Technology forecasts for 22nm
Addressing defectivity will require new surface-engineering processes at 22nm
RoHS, device shrinks will continue to drive packaging technology
Tooling and process technology vital for thin packages
More collaboration is needed to improve process integration
22nm brings maskmakers, end users closer
22nm: The era of wafer bonding
Failure analysis challenges at 22nm drive the need for turn-key failure analysis solutions
A materials evolution and revolution for 22nm devices
Enabling lithography for the 22nm node
Keys to CMP and cleans: Defect reduction and process customization
Gate structure/3D stacking "winners" will determine industry direction

(This is an online exclusive essay in SST‘s Forecast for 2011: Back to Reality series.)Click to Enlarge

January 11, 2011 – The industry’s migration toward the 32nm and 22nm nodes will require development of new process integration schemes, device structures, new materials assemblies — and therefore, innovative surface-engineering solutions.
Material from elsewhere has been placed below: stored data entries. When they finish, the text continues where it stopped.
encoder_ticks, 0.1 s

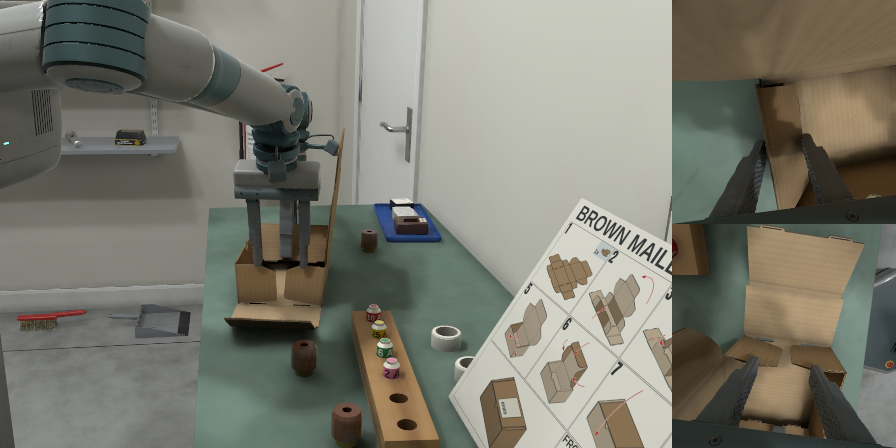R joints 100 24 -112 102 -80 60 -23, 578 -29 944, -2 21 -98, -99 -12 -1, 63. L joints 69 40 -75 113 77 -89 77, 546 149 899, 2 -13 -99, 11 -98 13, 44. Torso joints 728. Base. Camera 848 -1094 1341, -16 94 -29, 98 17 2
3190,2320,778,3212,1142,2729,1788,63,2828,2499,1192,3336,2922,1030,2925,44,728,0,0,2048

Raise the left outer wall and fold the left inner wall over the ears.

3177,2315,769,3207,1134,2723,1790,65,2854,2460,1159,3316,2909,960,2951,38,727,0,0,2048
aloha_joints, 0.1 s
No area of wafer processing will see a greater impact than surface conditioning. Today’s gate-first or gate-last architectures are already posing challenges to state-of-the-art surface-conditioning techniques, and the advent of a new generation of extremely thin films, high aspect ratios, and sensitive novel materials will require re-engineering of many traditional methods.

Research centers such as imec in Belgium foresee new device structures and high-mobility channel materials based on Ge and III-IV compounds on silicon wafers, including some monolayer films. Such assemblies could meet the power and performance specifications of future CMOS nodes. But there are fundamental questions about whether current cleaning techniques will be equal to the surface-interface requirements at the 22nm node. Forming well-passivated interfaces will be key, but thermal budgets will likely prevent current surface treatments from being used.

Conventional wet-process technologies may also be incompatible with the requisite new materials. Conventional plasma systems are already running into issues at the 45nm node using standard SiON/poly gate, which is known to cause corrosion and defectivity issues. Addressing these challenges will be extremely critical for high-k metal gate stacks, calling into question the existing FEOL photoresist dry-stripping technologies.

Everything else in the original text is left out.